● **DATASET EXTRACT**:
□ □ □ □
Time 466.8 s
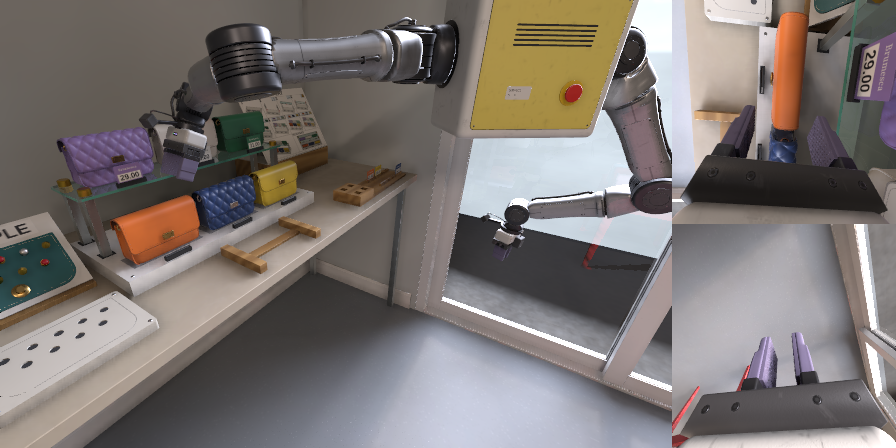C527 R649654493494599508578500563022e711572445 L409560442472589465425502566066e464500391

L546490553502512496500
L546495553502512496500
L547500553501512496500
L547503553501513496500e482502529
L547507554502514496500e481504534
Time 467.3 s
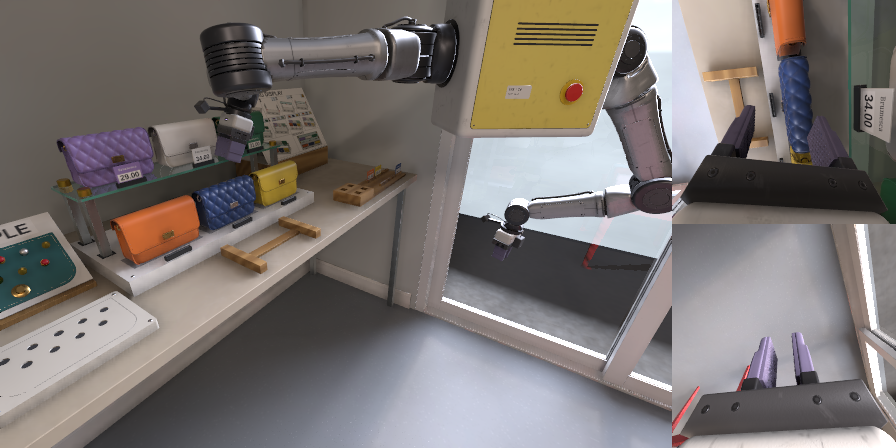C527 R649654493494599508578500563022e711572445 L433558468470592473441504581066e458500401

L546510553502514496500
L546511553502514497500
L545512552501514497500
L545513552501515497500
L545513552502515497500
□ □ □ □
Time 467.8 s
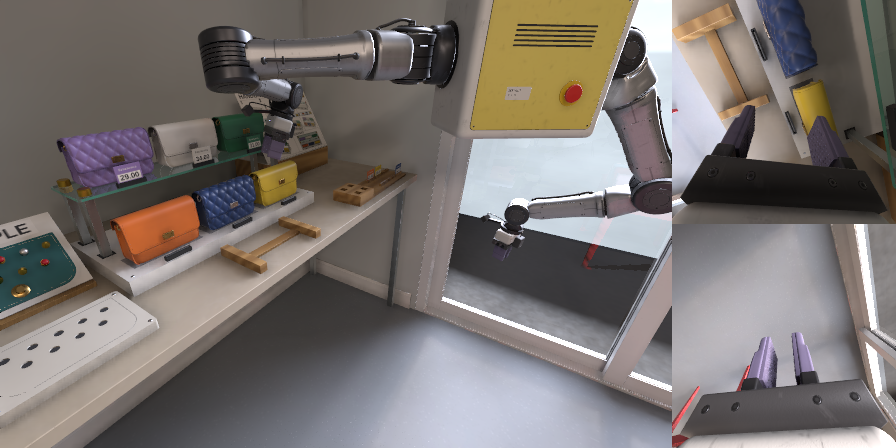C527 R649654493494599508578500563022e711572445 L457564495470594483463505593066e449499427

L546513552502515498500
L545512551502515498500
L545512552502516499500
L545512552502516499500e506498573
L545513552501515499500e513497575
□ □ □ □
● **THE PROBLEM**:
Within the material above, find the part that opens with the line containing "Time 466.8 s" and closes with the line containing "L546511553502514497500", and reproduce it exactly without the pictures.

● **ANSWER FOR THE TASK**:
Time 466.8 s
C527 R649654493494599508578500563022e711572445 L409560442472589465425502566066e464500391

L546490553502512496500
L546495553502512496500
L547500553501512496500
L547503553501513496500e482502529
L547507554502514496500e481504534
Time 467.3 s
C527 R649654493494599508578500563022e711572445 L433558468470592473441504581066e458500401

L546510553502514496500
L546511553502514497500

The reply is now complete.